I assumed it was something to do with the way the nuns are treating her or maybe regret about joining the novitiate, but something in those words has me on alert. Cora has a secret—a secret she can’t tell me.

We’ve never had secrets before.

My fingers squeeze gently around her forearm. “Cora, you can tell me anything. You know that.”

I can see her waging a war in her mind. With her lower lip between her teeth, it’s obvious she can’t decide if she should tell me.

“It’s me,” I say, encouraging her to open up. If someone is hurting her again, I swear—

“That’s the thing. It’s about you.”

My brow furrows as the words slip past her lips. “About me?”

Suddenly, a group of ladies barges into the storage room where Cora and I are talking and let out a huff of frustration. “Father Roman, we need to know where we are setting up the food for the event.”

Tearing my eyes away from Cora, I nod to the women. “Of course. I’ll be right there.”

 

* * *

 

Much of the day goes by without any opportunity to be alone with Cora again. The church is full of people, packing meals and preparing for the afternoon service. It’s not until the last fifteen minutes before Mass begins when she and I have a quiet moment in the chapel while I prepare my homily.

She steps into the room, bringing me water as I sit at my desk.

“Please tell me what’s on your mind.”

I hate this feeling, that everything between us has changed. She’s taking on her duties to God and she’s no longer mine. This is my last attempt at understanding what’s bothering her, in hopes she will come back to me in some form.

She freezes, her back to me. We wait in silence before she finally turns toward me.

“Can I ask you a personal question?” she asks quickly.

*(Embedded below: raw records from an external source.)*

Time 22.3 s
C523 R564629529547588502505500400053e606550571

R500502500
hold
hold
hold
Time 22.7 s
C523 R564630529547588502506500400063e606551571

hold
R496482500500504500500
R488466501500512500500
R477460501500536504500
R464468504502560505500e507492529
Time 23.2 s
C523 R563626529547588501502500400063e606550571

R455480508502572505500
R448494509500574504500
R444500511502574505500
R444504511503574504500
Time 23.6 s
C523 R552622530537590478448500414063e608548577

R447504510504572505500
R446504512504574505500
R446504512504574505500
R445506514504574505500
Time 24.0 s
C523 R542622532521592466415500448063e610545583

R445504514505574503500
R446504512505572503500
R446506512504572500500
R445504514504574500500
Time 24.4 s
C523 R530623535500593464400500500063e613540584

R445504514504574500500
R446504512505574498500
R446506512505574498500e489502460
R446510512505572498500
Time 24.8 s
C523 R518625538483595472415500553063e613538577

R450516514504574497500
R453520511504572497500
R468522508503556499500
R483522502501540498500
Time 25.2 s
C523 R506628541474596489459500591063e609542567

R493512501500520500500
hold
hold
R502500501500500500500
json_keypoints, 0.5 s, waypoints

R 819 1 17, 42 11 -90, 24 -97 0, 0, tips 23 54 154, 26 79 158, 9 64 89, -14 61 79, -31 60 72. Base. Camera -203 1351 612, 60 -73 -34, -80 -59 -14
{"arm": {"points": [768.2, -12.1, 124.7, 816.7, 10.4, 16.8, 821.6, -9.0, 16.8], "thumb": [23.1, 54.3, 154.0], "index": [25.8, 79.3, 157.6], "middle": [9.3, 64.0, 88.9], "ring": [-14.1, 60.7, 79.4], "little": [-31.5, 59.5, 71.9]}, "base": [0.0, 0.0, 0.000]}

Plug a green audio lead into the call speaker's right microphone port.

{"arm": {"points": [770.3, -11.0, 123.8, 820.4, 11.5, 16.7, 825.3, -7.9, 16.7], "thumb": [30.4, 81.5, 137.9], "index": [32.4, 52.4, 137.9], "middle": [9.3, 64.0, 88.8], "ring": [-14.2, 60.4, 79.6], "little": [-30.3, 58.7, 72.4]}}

“Of course.” Setting down my pen, I give her my full attention.

“Have you ever been in love?”

I stare at her for a moment, feeling very thrown off by this question. Before I can answer, she goes on.

“What I mean is… Don’t you ever wish you could… No, I don’t mean that. I mean—ugh, I shouldn’t have asked. This is inappropriate. I should go.”

I’m out of my chair so fast, it clatters against the wall. Before she can disappear out of my sight, I snatch her by the arm and swing her back toward me. She flies into my body, so we are standing chest-to-chest again.

“What on earth has you so worked up?” I ask.

I’m feeling frantic. Does Cora have feelings for someone? Jealousy courses through my veins as I try to push away the thought.

“I have a crush on you, okay? I always have.”

The words fly out of her mouth so fast, she slaps her fingers over her lips then buries her face in her hands to avoid my gaze.